Todo lo pantanoso, lo malsano, lo mefítico, según Lutero, tenía relación con el espíritu
maligno. Más de una vez se alucinó en su vida, creyendo ver y oír a Satán, en forma de perro o de
cerdo, que se acercaba a molestarle y a disputar con él. No siempre se trataba de alucinamiento;
en ocasiones era solamente una falsa interpretación de un fenómeno natural. Dado el humorismo
burlón con que solía conversar con tales fantasmas y quimeras, más bien que de demonios, parece
tratarse de pobres diablejos de folklore.
Relatos espantables y leyendas supersticiosas llegarían a sus oídos por la noche, después de
cenar, de labios de su propio padre, pues sabido es que entre los mineros, que trabajaban en las
tenebrosas entrañas de la tierra, entre tímidas luces parpadeantes y sombras movedizas, cundían
fácilmente las más absurdas creencias en seres misteriosos, en espectros y estantiguas.
Mas no todo lo que oía el niño eran cosas de susto.

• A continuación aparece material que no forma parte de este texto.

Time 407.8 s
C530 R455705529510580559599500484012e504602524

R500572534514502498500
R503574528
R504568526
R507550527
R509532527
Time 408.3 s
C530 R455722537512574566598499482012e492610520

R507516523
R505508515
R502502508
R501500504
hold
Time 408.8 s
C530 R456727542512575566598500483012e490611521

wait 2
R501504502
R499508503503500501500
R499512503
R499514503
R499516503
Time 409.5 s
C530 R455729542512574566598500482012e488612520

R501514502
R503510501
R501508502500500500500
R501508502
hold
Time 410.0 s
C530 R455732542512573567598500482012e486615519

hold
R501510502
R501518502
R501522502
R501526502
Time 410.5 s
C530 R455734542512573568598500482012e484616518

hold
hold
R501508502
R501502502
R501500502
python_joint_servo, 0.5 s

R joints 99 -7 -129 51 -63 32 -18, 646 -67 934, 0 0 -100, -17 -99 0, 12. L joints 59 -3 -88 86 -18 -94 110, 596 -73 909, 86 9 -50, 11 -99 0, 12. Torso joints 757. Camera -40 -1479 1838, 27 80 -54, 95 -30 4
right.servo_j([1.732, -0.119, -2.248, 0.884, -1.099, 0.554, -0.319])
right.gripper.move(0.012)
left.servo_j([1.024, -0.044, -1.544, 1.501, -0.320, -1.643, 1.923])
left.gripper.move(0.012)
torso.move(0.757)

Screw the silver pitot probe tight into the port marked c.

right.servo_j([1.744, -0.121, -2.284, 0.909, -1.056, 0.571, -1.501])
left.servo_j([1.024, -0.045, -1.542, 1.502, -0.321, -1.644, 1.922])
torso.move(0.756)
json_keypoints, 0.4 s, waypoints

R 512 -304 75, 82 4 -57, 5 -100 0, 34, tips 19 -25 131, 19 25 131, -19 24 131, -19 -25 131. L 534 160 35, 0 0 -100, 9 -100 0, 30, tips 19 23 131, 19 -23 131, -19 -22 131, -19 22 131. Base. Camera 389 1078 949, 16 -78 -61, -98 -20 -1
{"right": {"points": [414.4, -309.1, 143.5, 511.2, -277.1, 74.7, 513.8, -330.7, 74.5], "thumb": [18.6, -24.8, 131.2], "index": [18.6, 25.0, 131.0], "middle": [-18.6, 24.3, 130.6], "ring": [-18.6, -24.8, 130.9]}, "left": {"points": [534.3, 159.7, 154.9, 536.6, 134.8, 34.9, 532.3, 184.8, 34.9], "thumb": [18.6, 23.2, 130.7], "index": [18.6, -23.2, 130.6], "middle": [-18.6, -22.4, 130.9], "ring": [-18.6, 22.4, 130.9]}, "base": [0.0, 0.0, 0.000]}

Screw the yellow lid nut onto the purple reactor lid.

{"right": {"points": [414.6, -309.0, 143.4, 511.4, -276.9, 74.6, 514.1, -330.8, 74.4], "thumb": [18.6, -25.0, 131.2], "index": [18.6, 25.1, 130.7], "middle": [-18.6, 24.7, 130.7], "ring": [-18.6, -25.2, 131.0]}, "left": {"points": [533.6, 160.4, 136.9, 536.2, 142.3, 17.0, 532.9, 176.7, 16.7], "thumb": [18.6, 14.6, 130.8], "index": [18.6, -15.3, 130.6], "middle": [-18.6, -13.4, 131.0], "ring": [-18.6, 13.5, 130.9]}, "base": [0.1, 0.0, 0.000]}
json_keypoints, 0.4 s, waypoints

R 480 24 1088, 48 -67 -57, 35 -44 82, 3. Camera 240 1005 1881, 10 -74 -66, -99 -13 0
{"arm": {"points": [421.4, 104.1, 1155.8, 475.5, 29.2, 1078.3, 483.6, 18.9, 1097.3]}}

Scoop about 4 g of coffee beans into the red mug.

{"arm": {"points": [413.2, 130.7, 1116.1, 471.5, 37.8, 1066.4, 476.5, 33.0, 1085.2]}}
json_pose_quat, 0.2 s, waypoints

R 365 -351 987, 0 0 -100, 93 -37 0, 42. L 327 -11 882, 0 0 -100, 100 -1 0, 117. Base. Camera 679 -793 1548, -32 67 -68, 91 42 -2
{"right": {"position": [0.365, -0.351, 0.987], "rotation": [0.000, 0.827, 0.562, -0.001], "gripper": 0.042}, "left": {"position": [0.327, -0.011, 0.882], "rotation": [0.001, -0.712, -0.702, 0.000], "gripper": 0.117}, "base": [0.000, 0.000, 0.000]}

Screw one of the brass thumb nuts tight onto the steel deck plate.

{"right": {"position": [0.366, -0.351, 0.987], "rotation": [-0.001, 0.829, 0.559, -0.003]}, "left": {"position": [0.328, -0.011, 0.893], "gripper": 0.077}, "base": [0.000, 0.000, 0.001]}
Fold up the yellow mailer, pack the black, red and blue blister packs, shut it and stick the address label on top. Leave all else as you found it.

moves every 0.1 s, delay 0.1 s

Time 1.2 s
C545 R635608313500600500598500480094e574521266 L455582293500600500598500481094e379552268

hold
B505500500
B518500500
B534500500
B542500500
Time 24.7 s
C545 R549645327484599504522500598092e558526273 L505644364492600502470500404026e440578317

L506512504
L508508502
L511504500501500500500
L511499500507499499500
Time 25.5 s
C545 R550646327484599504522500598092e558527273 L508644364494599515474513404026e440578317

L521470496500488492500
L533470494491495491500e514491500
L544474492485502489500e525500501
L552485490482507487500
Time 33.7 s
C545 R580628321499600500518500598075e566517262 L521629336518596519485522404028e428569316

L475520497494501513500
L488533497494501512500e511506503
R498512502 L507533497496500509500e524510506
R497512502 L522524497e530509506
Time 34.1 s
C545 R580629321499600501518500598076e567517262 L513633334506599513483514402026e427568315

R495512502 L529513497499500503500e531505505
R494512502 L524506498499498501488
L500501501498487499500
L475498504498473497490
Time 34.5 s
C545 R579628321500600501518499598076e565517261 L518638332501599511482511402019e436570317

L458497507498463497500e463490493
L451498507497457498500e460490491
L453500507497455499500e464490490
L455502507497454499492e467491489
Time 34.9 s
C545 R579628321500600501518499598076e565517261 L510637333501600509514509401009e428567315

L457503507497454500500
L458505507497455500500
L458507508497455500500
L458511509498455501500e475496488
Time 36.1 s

Con la alegría de los demás chiquillos de
su edad escuchó cuentos alegres, jugó y retozó con sus compañeros en la plaza y en el campo,
participó en las fiestas populares y religiosas, que eran frecuentísimas.
También aprendió en el seno de su familia lecciones útiles y provechosas, historias
consoladoras, ejemplos de virtud cristiana. En Cuaresma, en Pascua de Resurrección, en
Pentecostés, en Navidad, en las principales festividades litúrgicas, oiría hablar y predicar de
Cristo, nuestro Salvador; de la Virgen María, Madre de Dios y Abogada nuestra; de los apóstoles
y santos, especialmente de San Pedro, de San Juan, de San Martín, de San Jorge, patrono de su
parroquia, y de Santa Ana, cuyo culto se propagaba mucho en aquellos días, particularmente
entre los mineros; tanto que el mismo Lutero dirá en 1518 que «esta Santa es ahora casi más
ensalzada que la bienaventurada Virgen María».
Con sus padres y hermanos frecuentaría la iglesia parroquial todos los días festivos para oír la
misa solemne por la mañana y las vísperas por la tarde. Y sería su madre la que en casa le
enseñaría a rezar, en su jugosa lengua germánica, el padrenuestro, el avemaría, la salve, el credo,
las oraciones de la mañana y de la noche. En la escuela pública las aprendería en latín.